2.74    The I-O tables serve two purposes: statistical and analytical. They provide a framework for checking the consistency of statistics on flows of goods and services obtained from different kinds of statistical sources, for example, industrial surveys, household expenditure data, investment surveys, foreign trade statistics, etc. They serve as a coordinating framework for economic statistics, both conceptually for ensuring the consistency of the definitions and classifications used, and as an accounting framework for ensuring the numerical consistency of data drawn from different sources. The I-O framework is also appropriate for calculating much of the economic data contained in the national accounts and detecting weaknesses. This is particularly important for the decomposition of the values of flows of goods and services into prices and volumes for the calculation of an integrated set of price and volume measures. As an analytical tool, I-O data are conveniently integrated into macroeconomic models in order to analyse the link between final demand and industrial output levels.

2.75    The symmetric I-O tables are derived out of the S-U tables. As the latter are data-oriented in nature, adjustments are required in the compilation of the former, particularly with respect to valuation, the treatment of imports, and classifications. The links between the I-O tables and the S-U tables are described in Chapter 22 Input-Output Tables.
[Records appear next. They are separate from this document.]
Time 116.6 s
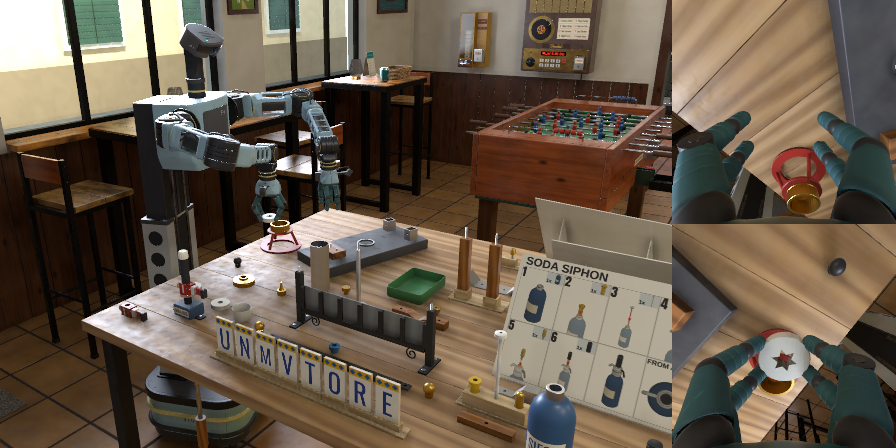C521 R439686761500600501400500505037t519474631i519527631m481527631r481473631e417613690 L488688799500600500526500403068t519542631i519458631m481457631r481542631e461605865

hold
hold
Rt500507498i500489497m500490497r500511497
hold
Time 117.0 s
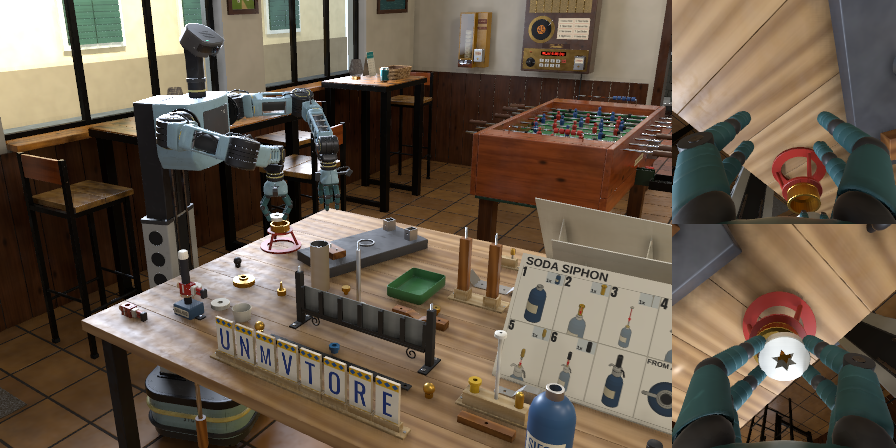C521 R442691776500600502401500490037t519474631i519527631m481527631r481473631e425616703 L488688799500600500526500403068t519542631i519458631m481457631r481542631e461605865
Tables of financial transactions and financial assets

2.76    In concept, the accounts show which sectors acquire which financial assets and incur which liabilities. In order to examine the workings of the financial sector, the financial account in ASNA distinguishes various subsectors within financial corporations and eleven categories of financial assets and liabilities.
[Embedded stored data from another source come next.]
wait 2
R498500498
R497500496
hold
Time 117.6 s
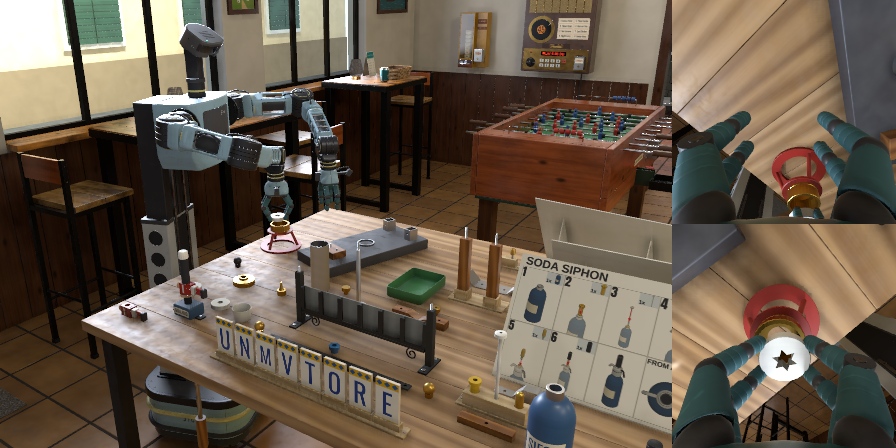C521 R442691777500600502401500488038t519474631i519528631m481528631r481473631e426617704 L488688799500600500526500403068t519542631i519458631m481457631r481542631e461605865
2.77    Australian National Accounts: Finance and Wealth includes financial instrument market tables for the twelve financial instruments in a from-whom-to-whom framework with nineteen available counterparty sectors and subsectors. Each financial instrument is presented by issuing/accepting/borrowing sector/subsector by counterparty. Transactions and stocks between intra-sector/subsector are also presented for these tables; for example, authorised deposit-taking institutions (ADIs) deposits held by other ADIs. If required, the financial market tables would enable the ASNA to produce the flow-of-funds matrix as described in paragraph 2.150 of the 2008 SNA.

Sources and methods

2.78    ASNA records the essential elements of the Australian economy: production, income, consumption (intermediate and final), accumulation of assets and liabilities, and wealth. As such, many different data sources are used to compile the ASNA. In many cases, these data are infrequent, incomplete, lacking in scope or are simply not on a basis that aligns with national accounts standards. The upcoming chapters provide an overview of the sources and methods employed to convert these different data sources into a coherent set of national accounts.